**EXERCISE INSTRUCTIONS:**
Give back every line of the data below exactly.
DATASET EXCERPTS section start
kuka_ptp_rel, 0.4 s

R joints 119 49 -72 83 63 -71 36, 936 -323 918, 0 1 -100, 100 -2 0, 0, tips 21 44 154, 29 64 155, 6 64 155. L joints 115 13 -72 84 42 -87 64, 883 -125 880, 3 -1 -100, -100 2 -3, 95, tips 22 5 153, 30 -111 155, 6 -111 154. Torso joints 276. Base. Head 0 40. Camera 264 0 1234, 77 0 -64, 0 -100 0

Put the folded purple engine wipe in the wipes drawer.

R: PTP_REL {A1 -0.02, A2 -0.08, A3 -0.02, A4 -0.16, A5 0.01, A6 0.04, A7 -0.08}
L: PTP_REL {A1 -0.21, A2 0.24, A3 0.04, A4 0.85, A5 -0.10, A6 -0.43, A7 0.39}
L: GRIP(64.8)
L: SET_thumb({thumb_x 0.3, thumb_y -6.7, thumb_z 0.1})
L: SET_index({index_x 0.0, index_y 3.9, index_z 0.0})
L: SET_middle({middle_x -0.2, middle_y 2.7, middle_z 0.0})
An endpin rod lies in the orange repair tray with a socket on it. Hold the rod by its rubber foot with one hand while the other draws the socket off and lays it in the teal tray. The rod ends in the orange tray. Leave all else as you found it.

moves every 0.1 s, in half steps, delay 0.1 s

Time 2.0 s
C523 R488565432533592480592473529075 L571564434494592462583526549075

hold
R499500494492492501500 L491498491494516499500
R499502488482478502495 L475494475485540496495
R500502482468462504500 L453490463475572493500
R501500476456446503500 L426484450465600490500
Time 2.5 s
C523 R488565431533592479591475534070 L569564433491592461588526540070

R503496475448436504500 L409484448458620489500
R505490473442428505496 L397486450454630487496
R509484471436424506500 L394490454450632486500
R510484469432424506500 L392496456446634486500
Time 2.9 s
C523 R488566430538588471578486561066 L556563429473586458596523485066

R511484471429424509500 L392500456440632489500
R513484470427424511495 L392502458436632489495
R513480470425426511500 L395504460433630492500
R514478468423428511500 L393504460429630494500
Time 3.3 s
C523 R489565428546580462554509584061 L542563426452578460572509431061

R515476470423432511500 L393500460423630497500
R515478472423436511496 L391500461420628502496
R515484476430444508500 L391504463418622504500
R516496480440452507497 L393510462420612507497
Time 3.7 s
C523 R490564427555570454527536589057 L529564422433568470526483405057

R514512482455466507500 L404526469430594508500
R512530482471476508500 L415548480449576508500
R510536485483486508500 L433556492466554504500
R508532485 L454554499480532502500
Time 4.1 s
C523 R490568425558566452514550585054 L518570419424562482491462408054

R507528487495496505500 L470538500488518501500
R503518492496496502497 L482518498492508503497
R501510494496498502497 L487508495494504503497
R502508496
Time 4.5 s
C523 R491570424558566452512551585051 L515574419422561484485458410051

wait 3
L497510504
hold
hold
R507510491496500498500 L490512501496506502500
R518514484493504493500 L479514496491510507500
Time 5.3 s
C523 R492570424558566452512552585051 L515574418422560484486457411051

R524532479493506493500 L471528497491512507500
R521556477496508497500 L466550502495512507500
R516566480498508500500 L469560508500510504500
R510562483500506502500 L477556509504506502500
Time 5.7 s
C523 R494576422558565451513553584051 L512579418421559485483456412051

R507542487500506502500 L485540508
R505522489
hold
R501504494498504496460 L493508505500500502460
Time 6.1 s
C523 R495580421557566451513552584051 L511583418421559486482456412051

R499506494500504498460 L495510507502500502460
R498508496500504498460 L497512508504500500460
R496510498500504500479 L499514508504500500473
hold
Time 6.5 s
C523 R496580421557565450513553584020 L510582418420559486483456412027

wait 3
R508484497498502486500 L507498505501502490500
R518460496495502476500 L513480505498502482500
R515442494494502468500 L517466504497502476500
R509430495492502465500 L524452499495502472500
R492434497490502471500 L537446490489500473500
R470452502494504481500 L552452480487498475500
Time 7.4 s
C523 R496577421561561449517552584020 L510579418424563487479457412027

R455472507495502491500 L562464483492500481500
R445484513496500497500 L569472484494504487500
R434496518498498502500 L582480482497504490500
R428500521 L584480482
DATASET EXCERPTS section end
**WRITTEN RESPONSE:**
kuka_ptp_rel, 0.4 s

R joints 119 49 -72 83 63 -71 36, 936 -323 918, 0 1 -100, 100 -2 0, 0, tips 21 44 154, 29 64 155, 6 64 155. L joints 115 13 -72 84 42 -87 64, 883 -125 880, 3 -1 -100, -100 2 -3, 95, tips 22 5 153, 30 -111 155, 6 -111 154. Torso joints 276. Base. Head 0 40. Camera 264 0 1234, 77 0 -64, 0 -100 0

Put the folded purple engine wipe in the wipes drawer.

R: PTP_REL {A1 -0.02, A2 -0.08, A3 -0.02, A4 -0.16, A5 0.01, A6 0.04, A7 -0.08}
L: PTP_REL {A1 -0.21, A2 0.24, A3 0.04, A4 0.85, A5 -0.10, A6 -0.43, A7 0.39}
L: GRIP(64.8)
L: SET_thumb({thumb_x 0.3, thumb_y -6.7, thumb_z 0.1})
L: SET_index({index_x 0.0, index_y 3.9, index_z 0.0})
L: SET_middle({middle_x -0.2, middle_y 2.7, middle_z 0.0})
An endpin rod lies in the orange repair tray with a socket on it. Hold the rod by its rubber foot with one hand while the other draws the socket off and lays it in the teal tray. The rod ends in the orange tray. Leave all else as you found it.

moves every 0.1 s, in half steps, delay 0.1 s

Time 2.0 s
C523 R488565432533592480592473529075 L571564434494592462583526549075

hold
R499500494492492501500 L491498491494516499500
R499502488482478502495 L475494475485540496495
R500502482468462504500 L453490463475572493500
R501500476456446503500 L426484450465600490500
Time 2.5 s
C523 R488565431533592479591475534070 L569564433491592461588526540070

R503496475448436504500 L409484448458620489500
R505490473442428505496 L397486450454630487496
R509484471436424506500 L394490454450632486500
R510484469432424506500 L392496456446634486500
Time 2.9 s
C523 R488566430538588471578486561066 L556563429473586458596523485066

R511484471429424509500 L392500456440632489500
R513484470427424511495 L392502458436632489495
R513480470425426511500 L395504460433630492500
R514478468423428511500 L393504460429630494500
Time 3.3 s
C523 R489565428546580462554509584061 L542563426452578460572509431061

R515476470423432511500 L393500460423630497500
R515478472423436511496 L391500461420628502496
R515484476430444508500 L391504463418622504500
R516496480440452507497 L393510462420612507497
Time 3.7 s
C523 R490564427555570454527536589057 L529564422433568470526483405057

R514512482455466507500 L404526469430594508500
R512530482471476508500 L415548480449576508500
R510536485483486508500 L433556492466554504500
R508532485 L454554499480532502500
Time 4.1 s
C523 R490568425558566452514550585054 L518570419424562482491462408054

R507528487495496505500 L470538500488518501500
R503518492496496502497 L482518498492508503497
R501510494496498502497 L487508495494504503497
R502508496
Time 4.5 s
C523 R491570424558566452512551585051 L515574419422561484485458410051

wait 3
L497510504
hold
hold
R507510491496500498500 L490512501496506502500
R518514484493504493500 L479514496491510507500
Time 5.3 s
C523 R492570424558566452512552585051 L515574418422560484486457411051

R524532479493506493500 L471528497491512507500
R521556477496508497500 L466550502495512507500
R516566480498508500500 L469560508500510504500
R510562483500506502500 L477556509504506502500
Time 5.7 s
C523 R494576422558565451513553584051 L512579418421559485483456412051

R507542487500506502500 L485540508
R505522489
hold
R501504494498504496460 L493508505500500502460
Time 6.1 s
C523 R495580421557566451513552584051 L511583418421559486482456412051

R499506494500504498460 L495510507502500502460
R498508496500504498460 L497512508504500500460
R496510498500504500479 L499514508504500500473
hold
Time 6.5 s
C523 R496580421557565450513553584020 L510582418420559486483456412027

wait 3
R508484497498502486500 L507498505501502490500
R518460496495502476500 L513480505498502482500
R515442494494502468500 L517466504497502476500
R509430495492502465500 L524452499495502472500
R492434497490502471500 L537446490489500473500
R470452502494504481500 L552452480487498475500
Time 7.4 s
C523 R496577421561561449517552584020 L510579418424563487479457412027

R455472507495502491500 L562464483492500481500
R445484513496500497500 L569472484494504487500
R434496518498498502500 L582480482497504490500
R428500521 L584480482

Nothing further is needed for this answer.